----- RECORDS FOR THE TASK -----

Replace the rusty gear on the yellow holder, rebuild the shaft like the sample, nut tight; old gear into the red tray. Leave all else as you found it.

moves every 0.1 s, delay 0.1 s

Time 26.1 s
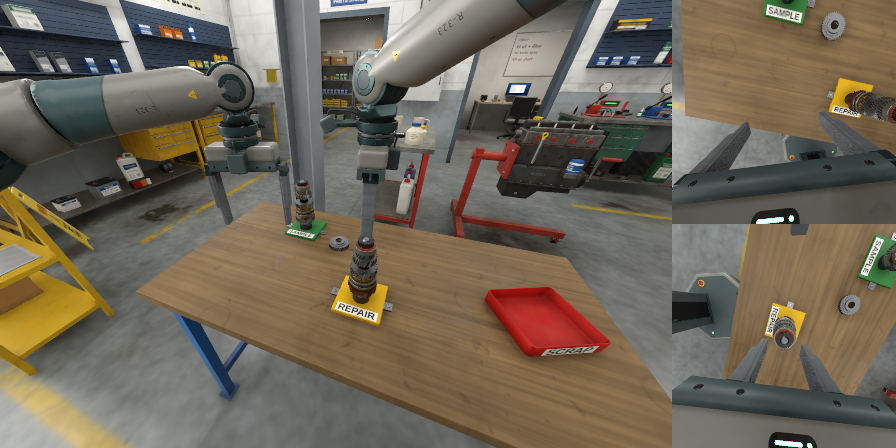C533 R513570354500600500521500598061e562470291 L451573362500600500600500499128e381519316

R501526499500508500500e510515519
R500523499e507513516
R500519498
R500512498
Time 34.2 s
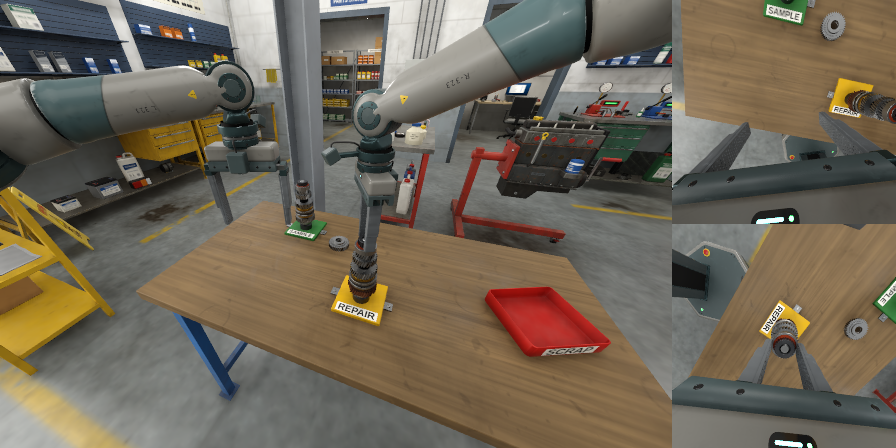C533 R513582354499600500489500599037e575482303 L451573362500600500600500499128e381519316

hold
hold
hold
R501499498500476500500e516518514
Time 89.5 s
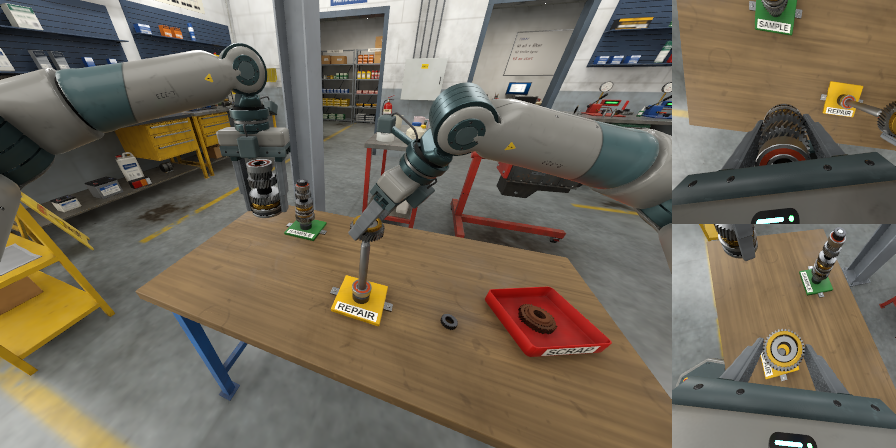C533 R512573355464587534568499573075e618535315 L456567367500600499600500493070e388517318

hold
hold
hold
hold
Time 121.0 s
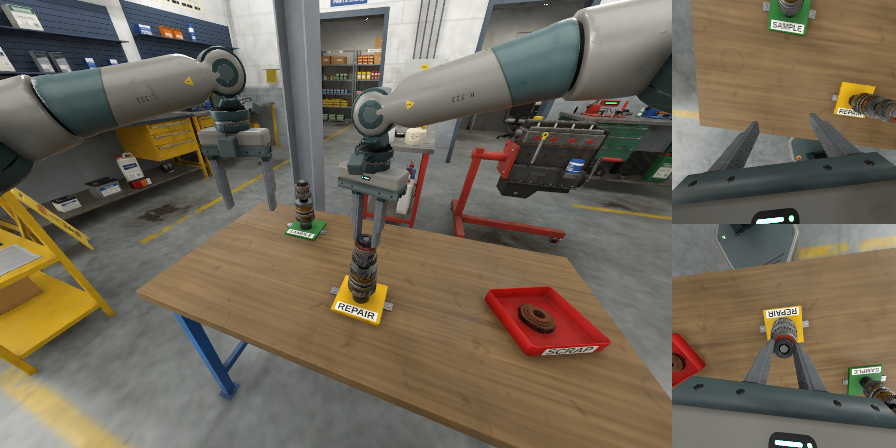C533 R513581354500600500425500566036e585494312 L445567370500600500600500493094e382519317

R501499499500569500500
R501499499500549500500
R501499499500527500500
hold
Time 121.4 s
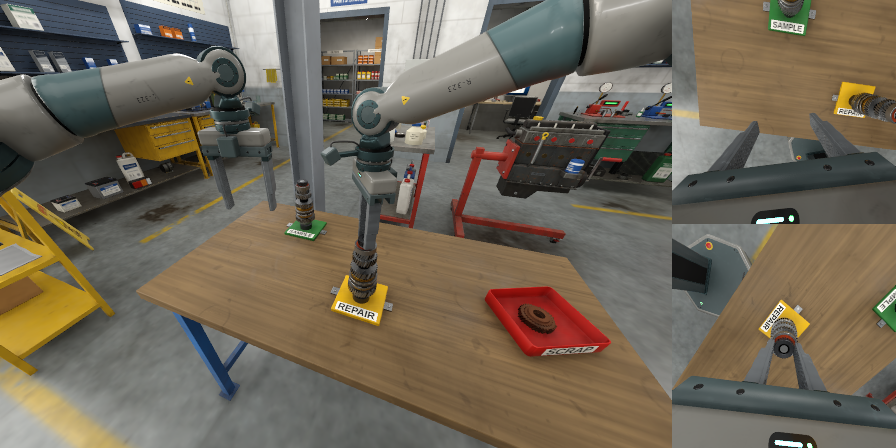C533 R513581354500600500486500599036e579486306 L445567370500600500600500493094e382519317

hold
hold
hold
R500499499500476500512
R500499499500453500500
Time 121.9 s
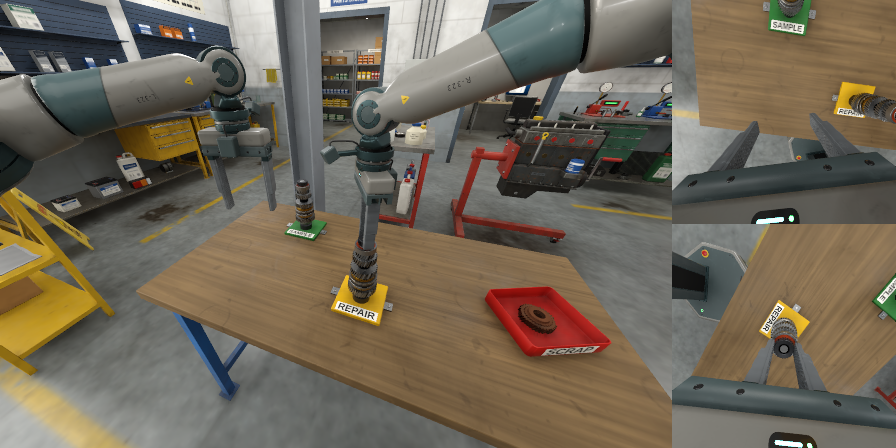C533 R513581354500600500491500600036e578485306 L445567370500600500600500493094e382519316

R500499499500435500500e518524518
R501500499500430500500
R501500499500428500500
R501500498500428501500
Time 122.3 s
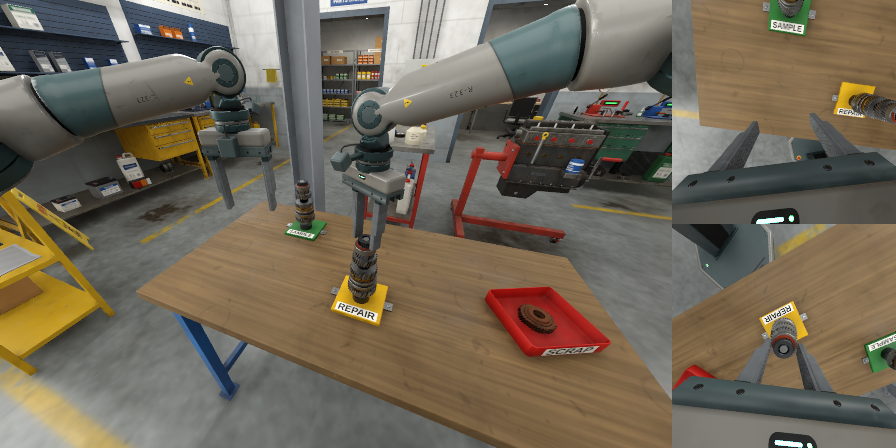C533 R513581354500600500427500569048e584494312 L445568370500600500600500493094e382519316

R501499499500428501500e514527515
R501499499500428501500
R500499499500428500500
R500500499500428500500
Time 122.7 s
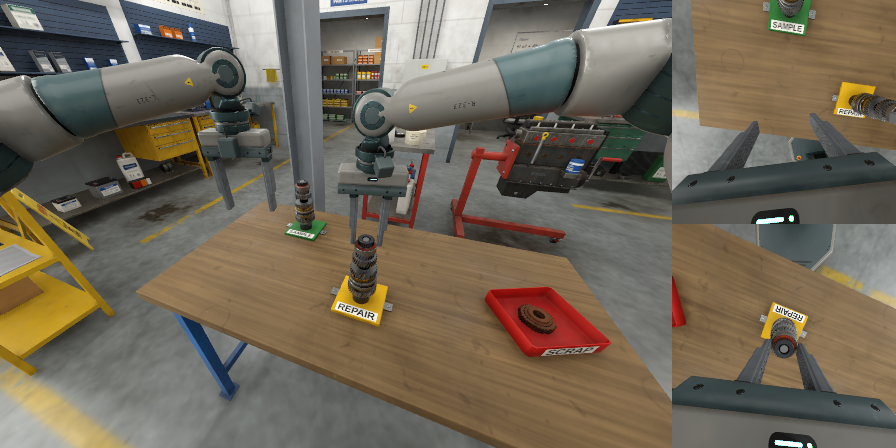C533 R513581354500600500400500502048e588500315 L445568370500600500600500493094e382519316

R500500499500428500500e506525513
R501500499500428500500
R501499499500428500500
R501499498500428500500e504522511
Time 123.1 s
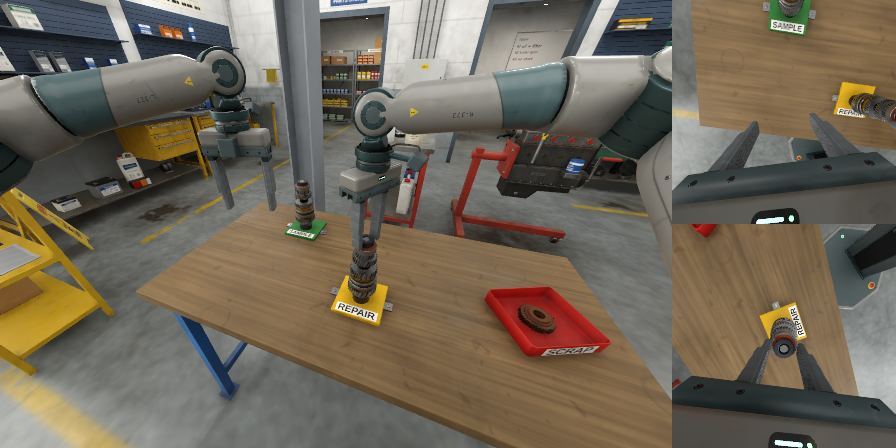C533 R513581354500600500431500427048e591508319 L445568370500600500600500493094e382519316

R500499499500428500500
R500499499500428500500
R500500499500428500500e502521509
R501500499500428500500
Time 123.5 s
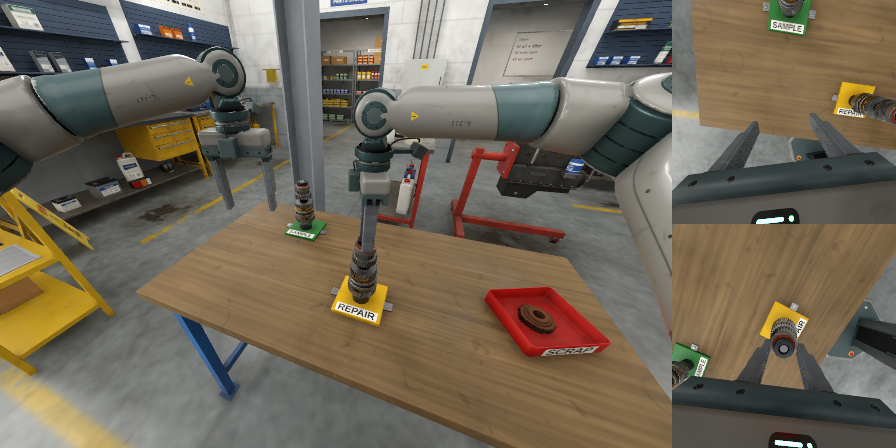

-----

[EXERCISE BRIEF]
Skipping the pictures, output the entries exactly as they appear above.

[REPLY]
Replace the rusty gear on the yellow holder, rebuild the shaft like the sample, nut tight; old gear into the red tray. Leave all else as you found it.

moves every 0.1 s, delay 0.1 s

Time 26.1 s
C533 R513570354500600500521500598061e562470291 L451573362500600500600500499128e381519316

R501526499500508500500e510515519
R500523499e507513516
R500519498
R500512498
Time 34.2 s
C533 R513582354499600500489500599037e575482303 L451573362500600500600500499128e381519316

hold
hold
hold
R501499498500476500500e516518514
Time 89.5 s
C533 R512573355464587534568499573075e618535315 L456567367500600499600500493070e388517318

hold
hold
hold
hold
Time 121.0 s
C533 R513581354500600500425500566036e585494312 L445567370500600500600500493094e382519317

R501499499500569500500
R501499499500549500500
R501499499500527500500
hold
Time 121.4 s
C533 R513581354500600500486500599036e579486306 L445567370500600500600500493094e382519317

hold
hold
hold
R500499499500476500512
R500499499500453500500
Time 121.9 s
C533 R513581354500600500491500600036e578485306 L445567370500600500600500493094e382519316

R500499499500435500500e518524518
R501500499500430500500
R501500499500428500500
R501500498500428501500
Time 122.3 s
C533 R513581354500600500427500569048e584494312 L445568370500600500600500493094e382519316

R501499499500428501500e514527515
R501499499500428501500
R500499499500428500500
R500500499500428500500
Time 122.7 s
C533 R513581354500600500400500502048e588500315 L445568370500600500600500493094e382519316

R500500499500428500500e506525513
R501500499500428500500
R501499499500428500500
R501499498500428500500e504522511
Time 123.1 s
C533 R513581354500600500431500427048e591508319 L445568370500600500600500493094e382519316

R500499499500428500500
R500499499500428500500
R500500499500428500500e502521509
R501500499500428500500
Time 123.5 s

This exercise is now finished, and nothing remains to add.